Living in the shadow of dear old dad caused me to develop this mantra for my Bus conversion:

"No part shall go on my ride that is of lesser quality than would be expected in modern automobile manufacturing."

This doesn't mean that a part needs to be made using the same methods: manual plug welding stands in fine for arc-spot welding. An anticipated 20 year life span is reasonable for any modern manufactured part. If a fastener is going to take a beating, use stainless instead of zinc coated fasteners. If you can't get stainless, prefer zinc plated over plain galvanized. Always uprate by one tier over what is require to merely 'make it work.'

There are times when a part must be fabricated to equal or better than factory standards. Obviously, most of us aren't skilled or tooled up to that. There are lots of fabricators out there who are, and if you plan to play in this hobby, it costs money to have their help.

I'll admit my own cut-corner temptations: I had originally thought to use pre-cut pieces of tubing and couplers for my coolant loop. I've had a 'Gates log' (36" length of straight hose) recommended to me to snake my way down to the radiator from my engine with lengths of hose unsupported and sagging like grandma's panty-hose. I was reminded by one of the other thermodynamic engineer wing-nuts I hang out with that 'Hose is a wonderful insulator. Are you trying to insulate the hot coolant to the radiator?' He suggested 16g Stainless Steel tube because, in addition to having a smaller OD and easier to route, it will be radiating heat for its entire length. You must take this into account when you're routing all of the other components, but you'll be throwing off heat efficiently all the way to the radiator and back.

The second half of this example is equally telling: All those pre-cut hoses and elbows and tubes...every time you transition, you have a potential site for a leak. You can't (and shouldn't) plumb the whole thing end to end with metal tubing even if you could, because you're going to have to take pieces out for maintenance so there must be some couplers in the loop. Just minimize them and you minimize the opportunities for leaks. For every part you put in, ask, "How many parts am I going to have to remove to replace this if it conks out?"

When Boeing (a former employer of mine) built the 777, it was the first plane that had been wholly designed (every panel and rivet) in a computer first, not only to make sure it would go together correctly, but also so that it could be engineered in advance for ease of assembly by humans (reach, component weight, arm turning radius) and also so it could be maintained without having to gut a whole section of the plane to get to a $100 part that had gone bad. That's why it is the most popular wide-body airliner in the world: It is easy to maintain and repair, which leads to more time in the sky, making money for its owner.

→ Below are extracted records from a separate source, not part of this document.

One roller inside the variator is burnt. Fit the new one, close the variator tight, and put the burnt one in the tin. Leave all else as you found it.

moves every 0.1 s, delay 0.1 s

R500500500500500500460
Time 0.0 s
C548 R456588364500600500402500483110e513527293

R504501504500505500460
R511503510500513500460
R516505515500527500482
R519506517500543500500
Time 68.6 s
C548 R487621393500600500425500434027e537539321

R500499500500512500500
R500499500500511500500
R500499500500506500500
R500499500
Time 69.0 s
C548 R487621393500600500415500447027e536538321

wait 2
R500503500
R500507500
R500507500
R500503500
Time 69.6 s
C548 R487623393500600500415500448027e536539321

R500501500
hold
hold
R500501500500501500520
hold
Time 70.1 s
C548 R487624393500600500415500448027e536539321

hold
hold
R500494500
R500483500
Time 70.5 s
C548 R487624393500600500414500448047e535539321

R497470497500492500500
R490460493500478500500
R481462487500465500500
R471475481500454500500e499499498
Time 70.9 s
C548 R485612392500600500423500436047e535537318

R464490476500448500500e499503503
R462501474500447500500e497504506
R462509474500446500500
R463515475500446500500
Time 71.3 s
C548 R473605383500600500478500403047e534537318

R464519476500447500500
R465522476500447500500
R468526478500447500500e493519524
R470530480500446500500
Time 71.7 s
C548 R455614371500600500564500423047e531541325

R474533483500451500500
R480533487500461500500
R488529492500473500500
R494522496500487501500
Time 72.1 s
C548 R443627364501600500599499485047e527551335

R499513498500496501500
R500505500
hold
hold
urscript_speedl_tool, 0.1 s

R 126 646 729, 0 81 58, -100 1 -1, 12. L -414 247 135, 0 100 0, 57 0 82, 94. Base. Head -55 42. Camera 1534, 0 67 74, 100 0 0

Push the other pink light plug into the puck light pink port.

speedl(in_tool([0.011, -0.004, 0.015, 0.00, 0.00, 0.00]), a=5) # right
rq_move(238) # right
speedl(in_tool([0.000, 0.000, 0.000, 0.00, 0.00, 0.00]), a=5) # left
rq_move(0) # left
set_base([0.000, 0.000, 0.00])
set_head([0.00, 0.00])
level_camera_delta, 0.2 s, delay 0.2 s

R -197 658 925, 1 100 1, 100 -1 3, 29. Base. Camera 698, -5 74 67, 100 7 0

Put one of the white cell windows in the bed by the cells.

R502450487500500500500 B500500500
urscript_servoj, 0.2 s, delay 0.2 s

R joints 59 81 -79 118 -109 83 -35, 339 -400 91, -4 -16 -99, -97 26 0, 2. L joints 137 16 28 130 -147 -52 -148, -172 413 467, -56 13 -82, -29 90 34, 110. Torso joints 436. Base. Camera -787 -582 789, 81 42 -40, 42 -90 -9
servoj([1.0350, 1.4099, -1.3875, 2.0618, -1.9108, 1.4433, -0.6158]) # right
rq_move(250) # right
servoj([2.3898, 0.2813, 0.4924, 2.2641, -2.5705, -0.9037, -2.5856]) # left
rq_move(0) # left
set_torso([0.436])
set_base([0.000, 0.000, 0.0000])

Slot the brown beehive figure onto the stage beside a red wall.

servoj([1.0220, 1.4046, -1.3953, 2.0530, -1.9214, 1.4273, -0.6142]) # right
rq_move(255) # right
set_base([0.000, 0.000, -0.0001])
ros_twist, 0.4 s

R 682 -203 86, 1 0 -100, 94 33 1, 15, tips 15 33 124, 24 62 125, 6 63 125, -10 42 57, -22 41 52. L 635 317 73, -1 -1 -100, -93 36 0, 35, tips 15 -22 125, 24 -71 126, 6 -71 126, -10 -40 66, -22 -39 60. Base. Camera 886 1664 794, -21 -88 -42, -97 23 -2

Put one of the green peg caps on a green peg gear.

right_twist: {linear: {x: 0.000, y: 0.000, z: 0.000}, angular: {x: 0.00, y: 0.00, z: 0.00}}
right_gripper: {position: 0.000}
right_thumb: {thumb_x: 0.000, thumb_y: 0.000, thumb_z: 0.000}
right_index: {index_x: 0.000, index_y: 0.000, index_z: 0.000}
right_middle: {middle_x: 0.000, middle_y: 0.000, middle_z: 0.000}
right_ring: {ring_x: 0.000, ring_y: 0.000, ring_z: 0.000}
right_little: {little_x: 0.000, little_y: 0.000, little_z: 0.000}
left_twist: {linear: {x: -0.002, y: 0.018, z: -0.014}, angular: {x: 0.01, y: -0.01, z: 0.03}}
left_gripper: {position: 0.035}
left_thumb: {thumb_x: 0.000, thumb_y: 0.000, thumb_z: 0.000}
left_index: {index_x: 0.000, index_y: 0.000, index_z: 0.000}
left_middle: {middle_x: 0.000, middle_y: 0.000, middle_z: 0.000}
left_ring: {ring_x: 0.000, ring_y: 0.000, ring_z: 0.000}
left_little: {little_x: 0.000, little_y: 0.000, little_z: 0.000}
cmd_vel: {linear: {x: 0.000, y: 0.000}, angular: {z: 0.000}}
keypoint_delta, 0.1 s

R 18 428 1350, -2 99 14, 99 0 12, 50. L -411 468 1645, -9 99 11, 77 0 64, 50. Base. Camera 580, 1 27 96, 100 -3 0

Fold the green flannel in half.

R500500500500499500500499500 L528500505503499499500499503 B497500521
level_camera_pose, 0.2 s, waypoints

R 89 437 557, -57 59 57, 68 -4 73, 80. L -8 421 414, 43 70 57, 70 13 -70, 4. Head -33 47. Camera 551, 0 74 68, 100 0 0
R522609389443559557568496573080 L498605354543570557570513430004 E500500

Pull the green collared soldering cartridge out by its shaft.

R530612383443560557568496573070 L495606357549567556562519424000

Therefore, the three cardinal rules for sane adaptation:


1. Use the right materials for the job: Nothing less than what you'll expect on a new car. If you have a part already, that doesn't mean its the right one for THIS job. Match the right part to the project, not the other way around.

2. Fabrication is part of the deal. Either ruin a few nice classics and become an expert yourself, or pay someone else to exercise their specialty on your behalf. DIY what you can, but know your limits. You'll be on the road that much sooner.

3. Pre-visualize assembly. Your clever idea will bite you if a $10 part requires a 200 mile tow and two days in a modern garage because you can't R&R it without removing the engine AND transmission.

Have you been a "Miller Time!" man? It's never to late to change your ways and start thinking like a mortal in a 50 year old VW, instead of approaching cruel reality with a "Ten Dollar Head."